Tell Me Who I Am (2019) ☆☆☆(3/4): Forgotten and then remembered


There are several unforgettable moments in Netflix documentary “Tell Me Who I Am”, which revolves around the past forgotten and then remembered two twin brothers. While it simply observes and listens to its two human subjects, their sense of loss and pain is palpable to us as we get to know more about how their life was shattered and then reconstructed more than once, and it is poignant to see how they come to confront their past through their deep bond and love.

At the beginning, we hear about how things were suddenly turned upside down for Alex Lewis, who had a motorcycle accident on one day of 1982 at the age of 18. When he later awakened at a hospital, he could not remember anything about his whole life except his twin brother Marcus, and Alex and Marcus respectively tell us how much Alex relied on Marcus during that difficult period. For example, he had to learn many things again including how to tie shoestrings, and he also had to get accustomed to being with his parents, who did not try to help him much while refusing to accept the nearly blank state of his mind.

Anyway, the situation got gradually improved for Alex as Marcus kept helping him everyday. He showed Alex a number of old photographs from their childhood years, and he also told his brother a lot about how happy they were with their parents during that time. Although he still did not remember anything at all about his last 18 years, Alex had no problem with believing whatever was told to him by his brother, and he soon became ready to begin his life again with his brother always standing by him.


However, as time went by, it turned out that there was some invisible gap between Alex and Marcus. When their father, who was often quite stern and irascible to his sons, was about to die several years later, he asked for forgiveness from his two sons, and Alex was willing to forgive his father, but Marcus flatly refused to do that. When their mother died around 5 years later, Alex felt sad for her death, but, as he frankly admits in front of the camera, Marcus did not shed any tear for her at that time.

When Alex and Marcus subsequently sorted out many things left by their mother, Alex was perplexed to come across the hidden sides of their mother which Marcus had never told him. For instance, he discovered a stack of gifts for him and Marcus in the attic of the house, and it was evident that their mother took away them from her sons and then hid them in the attic for a long time. In addition, he also found a hidden spot in his mother’s bedroom, and he soon came to see something quite disturbing to say the least.

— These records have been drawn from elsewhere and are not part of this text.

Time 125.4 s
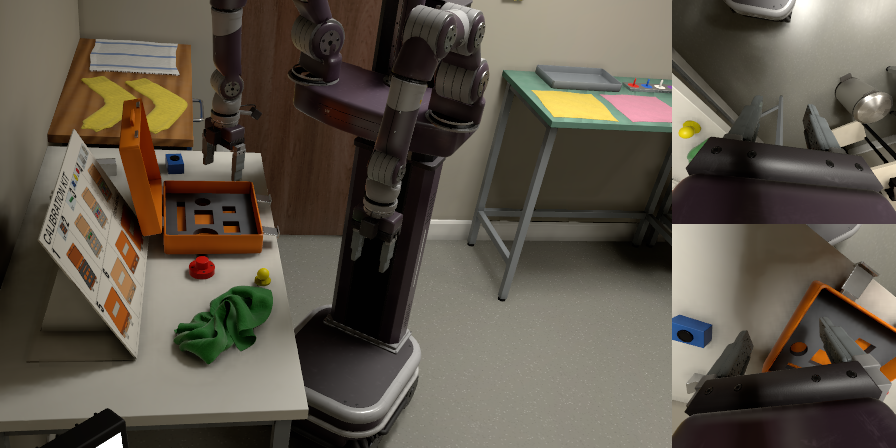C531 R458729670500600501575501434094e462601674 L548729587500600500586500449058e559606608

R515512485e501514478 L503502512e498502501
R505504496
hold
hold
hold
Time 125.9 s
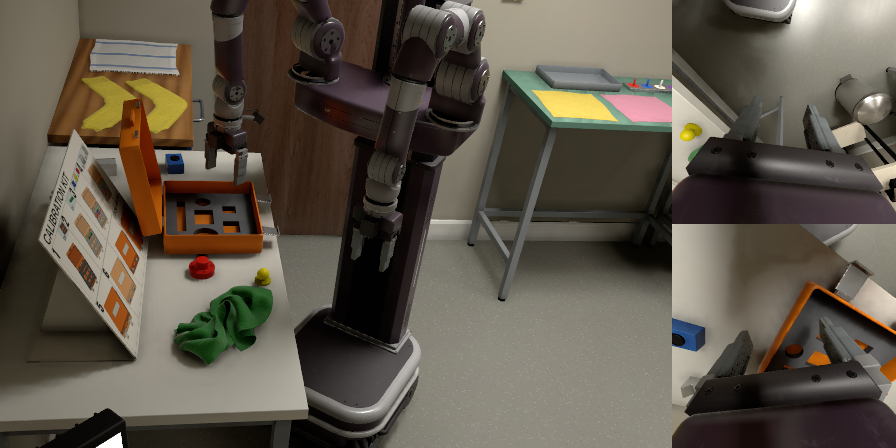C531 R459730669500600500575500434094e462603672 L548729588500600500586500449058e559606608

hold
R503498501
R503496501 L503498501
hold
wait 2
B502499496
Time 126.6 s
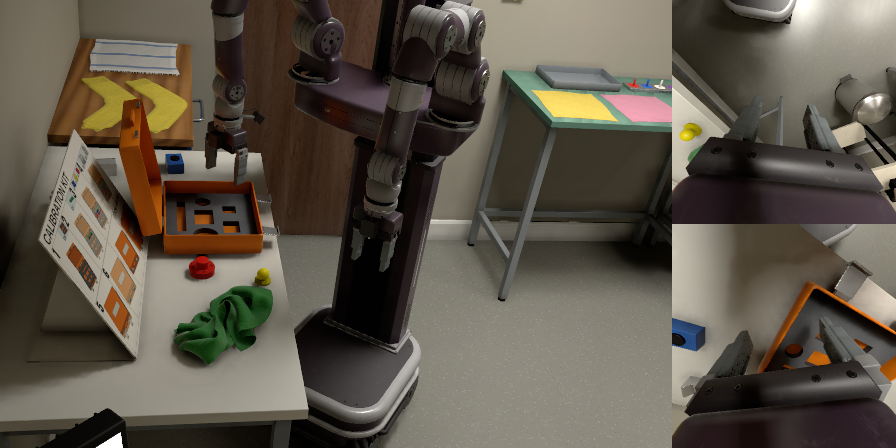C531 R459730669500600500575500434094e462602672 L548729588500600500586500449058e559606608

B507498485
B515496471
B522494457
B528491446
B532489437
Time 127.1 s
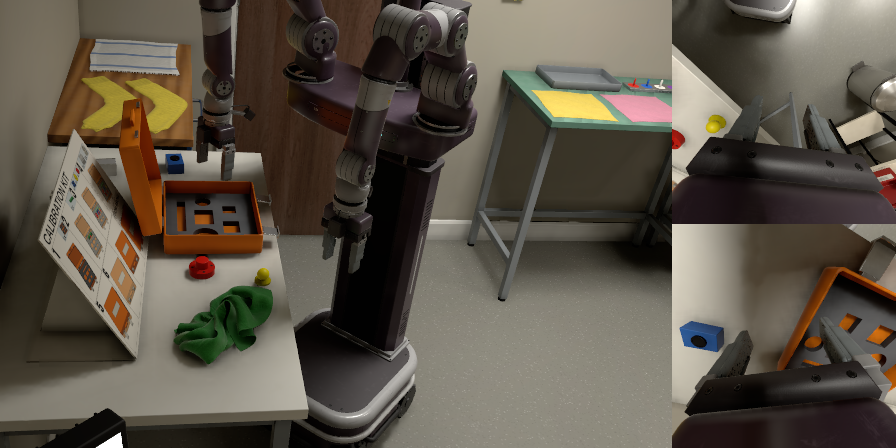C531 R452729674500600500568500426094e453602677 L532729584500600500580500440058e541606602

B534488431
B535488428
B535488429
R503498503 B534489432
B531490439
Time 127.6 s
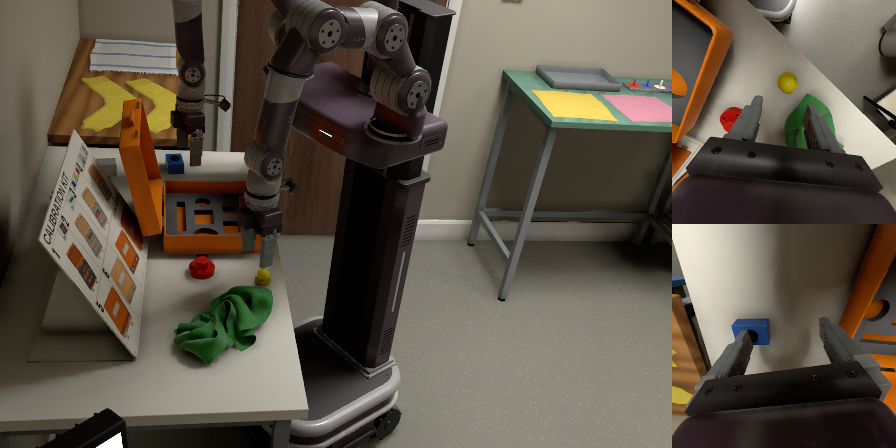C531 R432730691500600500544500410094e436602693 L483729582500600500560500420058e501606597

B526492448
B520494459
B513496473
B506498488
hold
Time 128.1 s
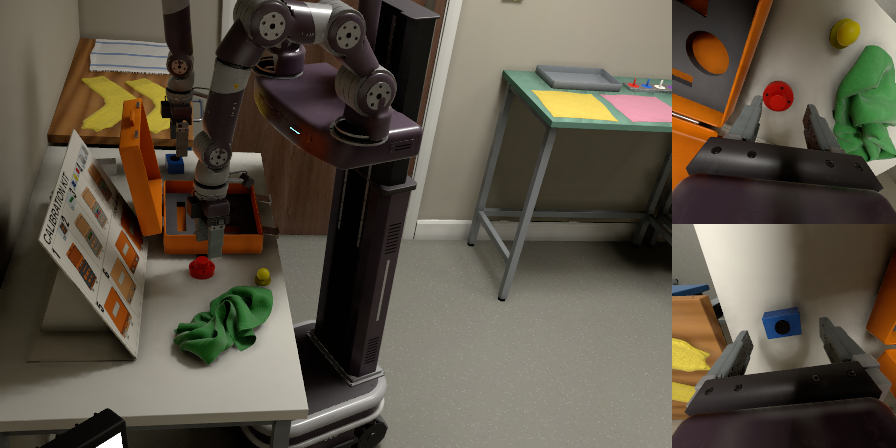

For avoiding spoilers, I will now be more discreet on describing the second part of the documentary, which mainly focuses on what Marcus did not tell to his brother – and how that turned Alex’s life upside down again. Trying to cope with this changed circumstance of theirs, they subsequently wrote an autobiography, and then they moved onto the next step of their respective lives, but they have always felt a gap left to be filled between them, and their mutual bitterness is evident to us as they individually talk in front of the camera.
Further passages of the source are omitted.